Born, 1960 in Glasgow, Scotland. Died, 2008

Maud Sulter, artist, photographer, poet, and writer was born on 19 September 1960 and died 27 February 2008.

As a Black Woman - Maud Sulter’s first collection of poetry - is an assertion of self, (of being a black woman born and brought up in Scotland, suffering racial isolation and the racism of that upbringing); of womanhood, loves, blackness, Afrikaness, consciousness and celebration. The writing of Afro-Scottish authors is nowadays mainly associated with the work of acclaimed poet, Jackie Kay. However the texts of the other black Scottish pioneer, Maud Sulter are usually relegated to a secondary position, partly due to the fact of [that] author’s abandonment of poetry for the plastic arts. In the eighties, when the debate about Scotland’s national identity was the main preoccupation for intellectuals, Sulter denounced in her writings the myths about social justice in the country”

Maud Sulter is a Scots artist, writer, cultural historian and [was for a time] course leader of the Masters programme in Fine Art at Manchester Metropolitan University, Previous exhibitions include[d] African Themes, Victoria and Albert Museum London (1993), Intimate Lives, City Art Centre Edinburgh (1993) and Hysteria, Tate Gallery Liverpool (1991).

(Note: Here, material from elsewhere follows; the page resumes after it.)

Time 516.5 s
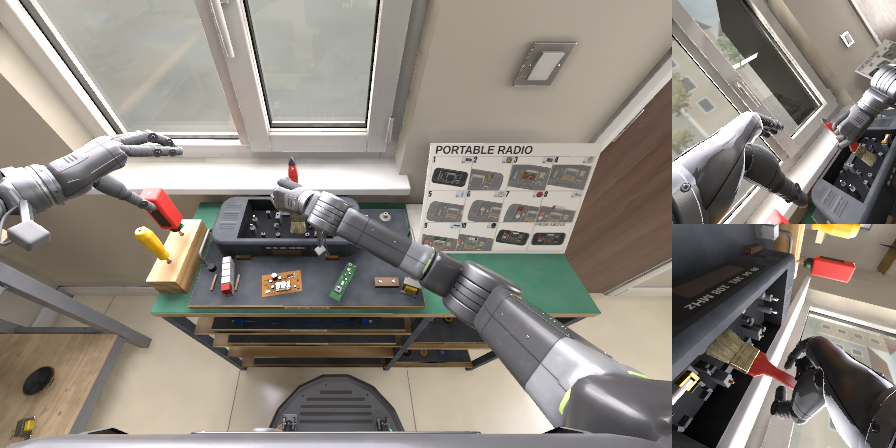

With Lubaina Himid, Maud Sulter edited the book Passion: Discourses in Blackwomens Creativity and has curated several international exhibitions. (b. Glasgow, 17 Sept 1960), Scottish photographer and writer, of Ghanaian [and Scottish] descent. In 1885 she came to prominence as one of eleven women artists exhibited in The Thin Black Line at the ICA, London, curated by Lubaina Himid. This show marked the first significant breakthrough for contemporary Black and Asian art in a British public gallery. Sulter’s subsequent presentations gained her international recognition: she was awarded the British Telecom New Contemporaries Award 1990 and the Momart Fellowship at the Tate Gallery of Liverpool in 1990. She employed a variety of media in her work, including text, photography, sound recordings and performance. A frequent traveler and a prolific writer as well as [an] artist, she focused her activity on a critical reappraisal of received histories and an assertion of Black cultural heritage. Noted works by Sulter included Zabat (1987; London V&A), a series of Cibachrome photographic portraits of contemporary Black artists, musicians and writers, posed as a theatre of ancient muses. In Paris Noir (1987; priv. col.) she created an alternative history of Black citizens of Europe, while Syrcas (exh. 1994; Wrexham Library art Centre) is a set of montages and texts linking the holocausts of African slavery with European persecution of minorities in the 1930s and 1940s.”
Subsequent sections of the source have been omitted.